Mz. Pixie Posted August 22, 2006 Posted August 22, 2006 Gosh, I stayed over three years in my first marriage when I wasn't getting what I needed. Now it's not an issue. I'm committed to being with this man forever but I won't be abused in any way. I see it as Hotgurl- give in take. Some days I give more and he takes- others I do. A good marriage should balance each other.
HokeyReligions Posted August 22, 2006 Posted August 22, 2006 He kills the bugs & I do the laundry. If he gets mad at me because I've sounded the bug-alert while he's watching TV, I don't wash his underwear that week. We meet each others needs that way. As for love? Well, complacency has its good points too!
stoopid_guy Posted August 22, 2006 Posted August 22, 2006 For me, she's the mother of my child and a housekeeper.
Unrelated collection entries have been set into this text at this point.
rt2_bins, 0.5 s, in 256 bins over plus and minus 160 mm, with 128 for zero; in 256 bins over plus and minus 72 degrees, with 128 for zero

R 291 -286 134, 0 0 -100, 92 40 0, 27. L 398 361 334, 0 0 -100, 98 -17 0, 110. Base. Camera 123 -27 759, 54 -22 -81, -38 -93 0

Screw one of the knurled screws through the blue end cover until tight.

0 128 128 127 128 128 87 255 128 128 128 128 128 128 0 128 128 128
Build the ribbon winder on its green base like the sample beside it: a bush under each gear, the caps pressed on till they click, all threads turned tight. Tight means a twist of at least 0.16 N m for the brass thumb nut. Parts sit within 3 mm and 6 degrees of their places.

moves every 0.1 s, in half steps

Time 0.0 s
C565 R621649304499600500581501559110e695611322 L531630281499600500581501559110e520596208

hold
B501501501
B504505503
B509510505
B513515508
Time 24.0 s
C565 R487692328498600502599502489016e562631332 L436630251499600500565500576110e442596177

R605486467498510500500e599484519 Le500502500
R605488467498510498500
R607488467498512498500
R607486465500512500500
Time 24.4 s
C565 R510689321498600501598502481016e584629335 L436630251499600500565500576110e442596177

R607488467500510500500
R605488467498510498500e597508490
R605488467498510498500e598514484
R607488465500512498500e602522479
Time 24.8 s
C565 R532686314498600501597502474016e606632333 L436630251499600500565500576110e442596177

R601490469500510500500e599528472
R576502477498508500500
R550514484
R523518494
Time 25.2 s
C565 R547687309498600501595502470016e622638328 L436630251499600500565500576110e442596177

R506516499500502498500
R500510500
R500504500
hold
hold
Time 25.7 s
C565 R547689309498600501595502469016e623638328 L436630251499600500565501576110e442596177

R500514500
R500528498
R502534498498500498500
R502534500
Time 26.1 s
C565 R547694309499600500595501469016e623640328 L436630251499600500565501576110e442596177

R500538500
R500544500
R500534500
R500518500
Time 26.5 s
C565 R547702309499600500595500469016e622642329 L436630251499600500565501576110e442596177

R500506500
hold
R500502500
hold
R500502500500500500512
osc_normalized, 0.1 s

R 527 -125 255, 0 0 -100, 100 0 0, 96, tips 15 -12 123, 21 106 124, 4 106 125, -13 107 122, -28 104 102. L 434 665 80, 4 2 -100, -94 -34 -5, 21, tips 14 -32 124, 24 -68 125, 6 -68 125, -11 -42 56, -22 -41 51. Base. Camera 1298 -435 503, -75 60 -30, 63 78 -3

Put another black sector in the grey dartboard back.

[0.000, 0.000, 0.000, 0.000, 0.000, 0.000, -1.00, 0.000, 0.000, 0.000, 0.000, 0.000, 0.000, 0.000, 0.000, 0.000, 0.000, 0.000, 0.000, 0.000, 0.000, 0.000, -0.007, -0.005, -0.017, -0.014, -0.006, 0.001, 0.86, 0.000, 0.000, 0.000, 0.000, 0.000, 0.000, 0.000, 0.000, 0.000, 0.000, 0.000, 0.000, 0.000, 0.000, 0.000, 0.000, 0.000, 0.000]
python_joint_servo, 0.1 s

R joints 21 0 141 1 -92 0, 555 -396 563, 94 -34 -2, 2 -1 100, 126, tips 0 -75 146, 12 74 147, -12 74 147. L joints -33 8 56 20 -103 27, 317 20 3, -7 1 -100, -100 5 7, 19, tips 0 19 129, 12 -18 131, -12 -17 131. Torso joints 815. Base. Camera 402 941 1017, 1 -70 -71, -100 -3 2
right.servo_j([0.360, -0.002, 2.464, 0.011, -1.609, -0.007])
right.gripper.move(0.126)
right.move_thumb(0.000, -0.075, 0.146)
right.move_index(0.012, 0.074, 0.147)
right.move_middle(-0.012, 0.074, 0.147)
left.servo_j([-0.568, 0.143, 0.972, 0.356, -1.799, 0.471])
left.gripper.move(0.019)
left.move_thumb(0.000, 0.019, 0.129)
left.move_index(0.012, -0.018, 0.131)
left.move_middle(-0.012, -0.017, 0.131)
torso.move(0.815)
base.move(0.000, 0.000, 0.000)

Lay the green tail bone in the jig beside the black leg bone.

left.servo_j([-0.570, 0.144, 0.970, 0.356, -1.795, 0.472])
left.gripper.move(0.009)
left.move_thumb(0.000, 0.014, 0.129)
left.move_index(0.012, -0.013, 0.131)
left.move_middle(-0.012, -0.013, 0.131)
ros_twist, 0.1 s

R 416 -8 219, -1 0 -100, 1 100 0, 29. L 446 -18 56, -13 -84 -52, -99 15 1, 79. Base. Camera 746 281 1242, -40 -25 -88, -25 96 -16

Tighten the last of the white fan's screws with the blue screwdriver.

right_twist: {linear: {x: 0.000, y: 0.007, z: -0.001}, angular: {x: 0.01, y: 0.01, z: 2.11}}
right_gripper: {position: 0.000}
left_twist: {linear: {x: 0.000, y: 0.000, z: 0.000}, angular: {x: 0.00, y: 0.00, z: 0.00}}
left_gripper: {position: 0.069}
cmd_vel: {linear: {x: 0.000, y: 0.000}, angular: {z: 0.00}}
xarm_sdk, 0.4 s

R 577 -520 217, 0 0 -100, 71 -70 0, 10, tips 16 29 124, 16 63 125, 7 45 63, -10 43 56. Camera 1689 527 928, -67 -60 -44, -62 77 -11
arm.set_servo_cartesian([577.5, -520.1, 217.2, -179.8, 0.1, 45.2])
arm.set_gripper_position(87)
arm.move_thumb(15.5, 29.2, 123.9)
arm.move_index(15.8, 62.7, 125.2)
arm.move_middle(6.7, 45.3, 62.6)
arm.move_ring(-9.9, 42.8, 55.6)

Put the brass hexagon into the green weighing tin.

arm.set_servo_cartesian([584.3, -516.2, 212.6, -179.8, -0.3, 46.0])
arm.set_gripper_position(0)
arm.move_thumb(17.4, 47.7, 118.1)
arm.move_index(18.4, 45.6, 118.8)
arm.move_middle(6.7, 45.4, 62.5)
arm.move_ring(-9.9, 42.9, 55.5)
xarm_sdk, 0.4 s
For her, I'm an income, a cook, and a handy-man. Complacency is driving me insane.
Outcast Posted August 23, 2006 Posted August 23, 2006 Do you see your marraige as in, you give me what I want/need and I'll give you what you want/need. Kind of like you scratch my back I'll scratch yours? Really to me that is part of what marraige or a relationship is about right? Sacrficing? Doing for your spouse etc. I think that's an excellent question to ask someone before you decide to marry that person. However, as some people said, it's not a pair of scorecards that you use to make sure that each person does his or her share. People usually feel moved to return favours - including ones done by their SOs. If your SO takes and doesn't give, time to have a discussion. However, be ABSOLUTELY sure that in your score-keeping, you're not giving yourself extra bonus points for things and completely forgetting things which are done for you because you've gotten used to them. I've had people complain to me that I wasn't doing things and when I gave a list of what I had done, they realized they hadn't been paying attention or started getting used to all the stuff.
quankanne Posted August 23, 2006 Posted August 23, 2006 People usually feel moved to return favours - including ones done by their SOs. good point, esp. regarding marriage. People who keep score sometimes become so obsessed by what they're giving, that they don't see what they receive, and it becomes a point of argument. I think the longer you're with someone and the more you become accustomed to that person's ways, you stop keeping tally ("I did this, but he didn't do that ... she forgot this, so I'll get her back and forget such and such"), and you just start doing things out of love, care and respect for the other. it's really easy to get in a snit about things that end up as trivial shxt, and over look the nice things (not putting an emphasis on a certain holiday versus filling up the car for your wife when you noticed the tank's getting low). While the flowers and cards and candy are nice, it's wonderful not having to worry about making sure you've got enough gas to get across town because you're pressed for time! I guess you'd call it the art of compromise, where often you give things a second look and learn to adjust!